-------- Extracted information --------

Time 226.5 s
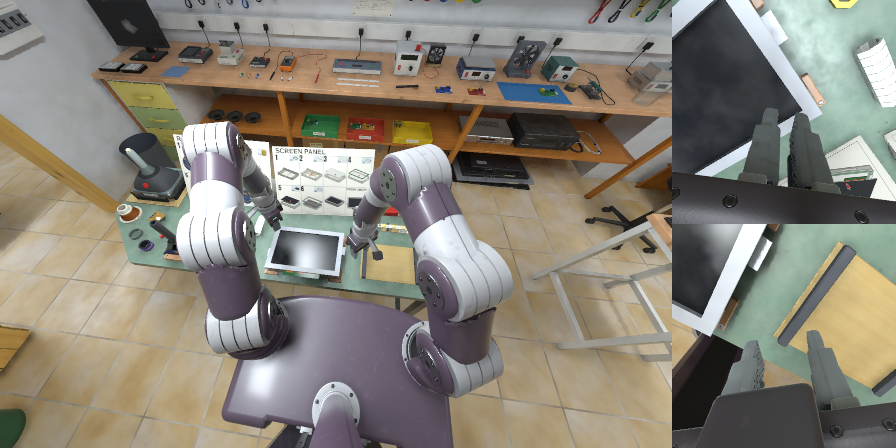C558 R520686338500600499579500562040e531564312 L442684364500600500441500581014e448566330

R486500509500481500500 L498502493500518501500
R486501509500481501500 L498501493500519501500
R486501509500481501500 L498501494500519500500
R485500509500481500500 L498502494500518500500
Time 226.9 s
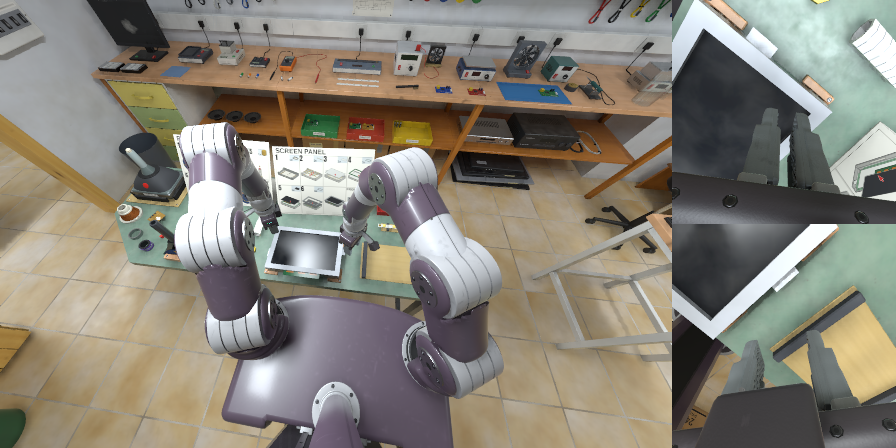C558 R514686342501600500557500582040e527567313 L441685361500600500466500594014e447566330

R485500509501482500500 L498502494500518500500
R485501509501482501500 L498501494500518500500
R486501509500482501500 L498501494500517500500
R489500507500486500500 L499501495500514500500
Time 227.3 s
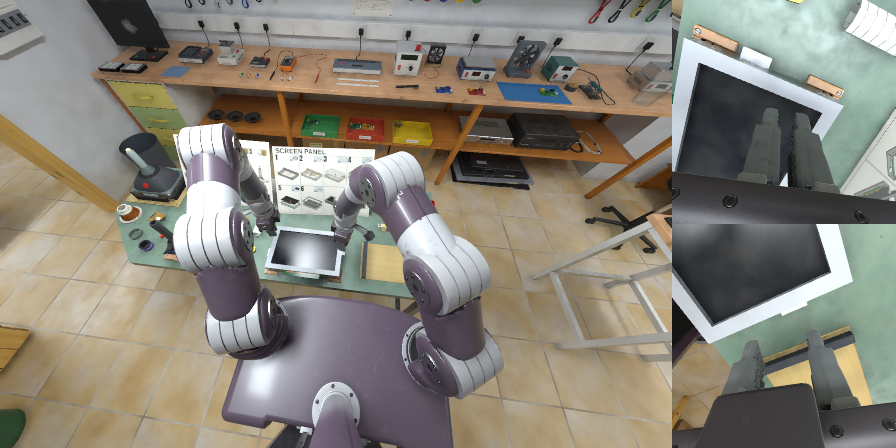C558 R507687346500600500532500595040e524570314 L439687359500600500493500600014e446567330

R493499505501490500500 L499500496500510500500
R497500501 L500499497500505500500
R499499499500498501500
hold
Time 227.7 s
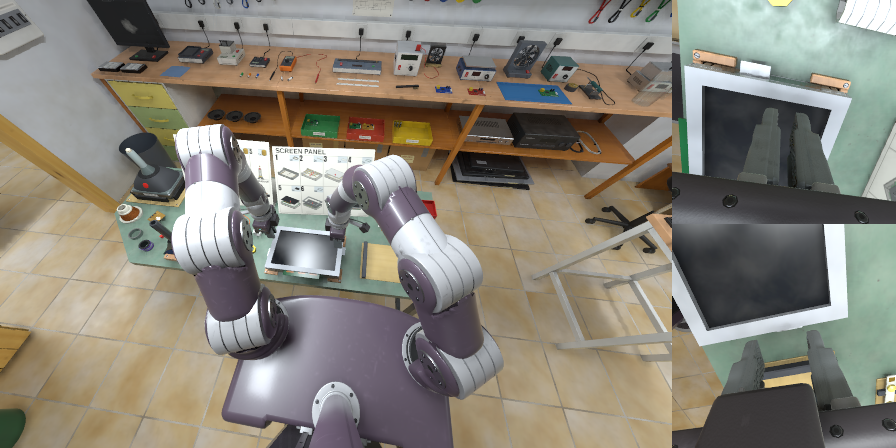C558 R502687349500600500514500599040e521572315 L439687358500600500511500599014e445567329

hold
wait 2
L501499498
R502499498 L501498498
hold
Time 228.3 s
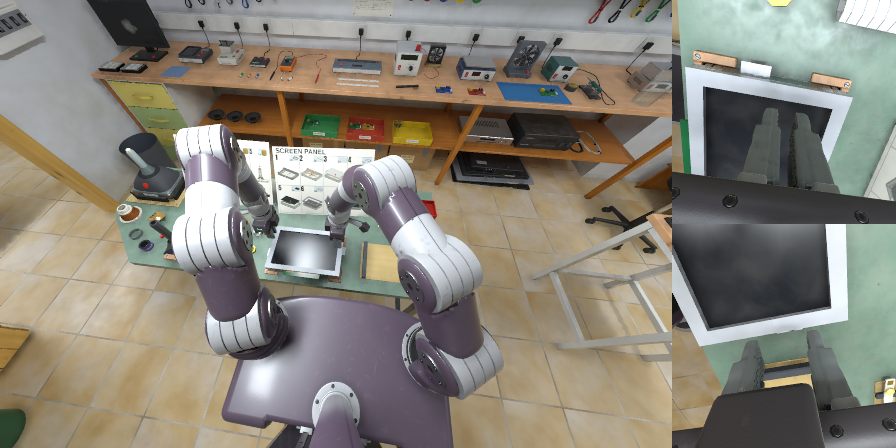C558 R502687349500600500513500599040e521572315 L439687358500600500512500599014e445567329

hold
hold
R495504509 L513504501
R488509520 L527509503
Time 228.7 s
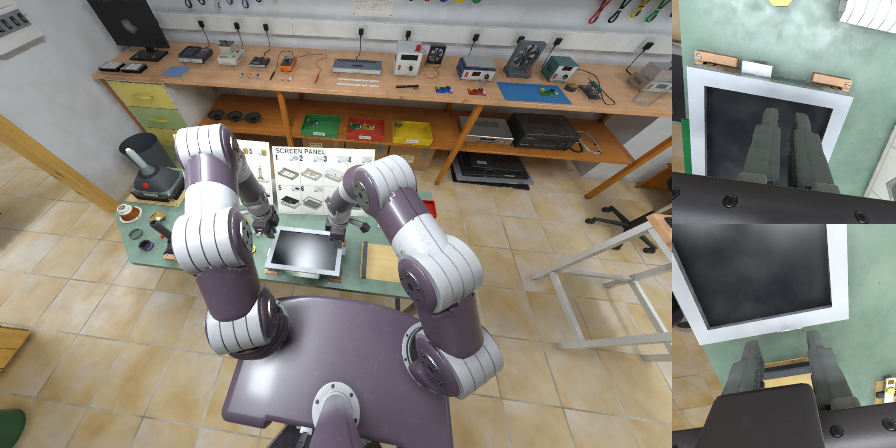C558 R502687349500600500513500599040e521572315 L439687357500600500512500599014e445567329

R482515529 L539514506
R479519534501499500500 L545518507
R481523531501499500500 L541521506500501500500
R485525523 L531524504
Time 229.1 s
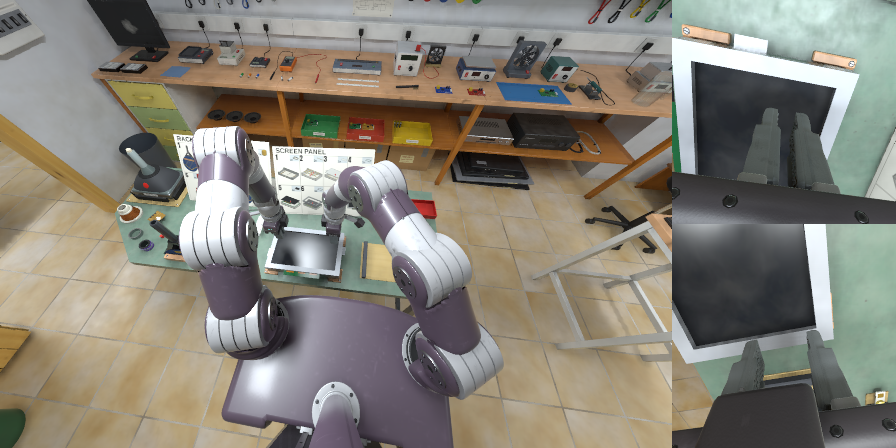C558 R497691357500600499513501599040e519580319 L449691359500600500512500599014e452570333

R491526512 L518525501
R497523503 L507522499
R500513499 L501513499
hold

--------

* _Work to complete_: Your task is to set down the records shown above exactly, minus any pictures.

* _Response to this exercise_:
Time 226.5 s
C558 R520686338500600499579500562040e531564312 L442684364500600500441500581014e448566330

R486500509500481500500 L498502493500518501500
R486501509500481501500 L498501493500519501500
R486501509500481501500 L498501494500519500500
R485500509500481500500 L498502494500518500500
Time 226.9 s
C558 R514686342501600500557500582040e527567313 L441685361500600500466500594014e447566330

R485500509501482500500 L498502494500518500500
R485501509501482501500 L498501494500518500500
R486501509500482501500 L498501494500517500500
R489500507500486500500 L499501495500514500500
Time 227.3 s
C558 R507687346500600500532500595040e524570314 L439687359500600500493500600014e446567330

R493499505501490500500 L499500496500510500500
R497500501 L500499497500505500500
R499499499500498501500
hold
Time 227.7 s
C558 R502687349500600500514500599040e521572315 L439687358500600500511500599014e445567329

hold
wait 2
L501499498
R502499498 L501498498
hold
Time 228.3 s
C558 R502687349500600500513500599040e521572315 L439687358500600500512500599014e445567329

hold
hold
R495504509 L513504501
R488509520 L527509503
Time 228.7 s
C558 R502687349500600500513500599040e521572315 L439687357500600500512500599014e445567329

R482515529 L539514506
R479519534501499500500 L545518507
R481523531501499500500 L541521506500501500500
R485525523 L531524504
Time 229.1 s
C558 R497691357500600499513501599040e519580319 L449691359500600500512500599014e452570333

R491526512 L518525501
R497523503 L507522499
R500513499 L501513499
hold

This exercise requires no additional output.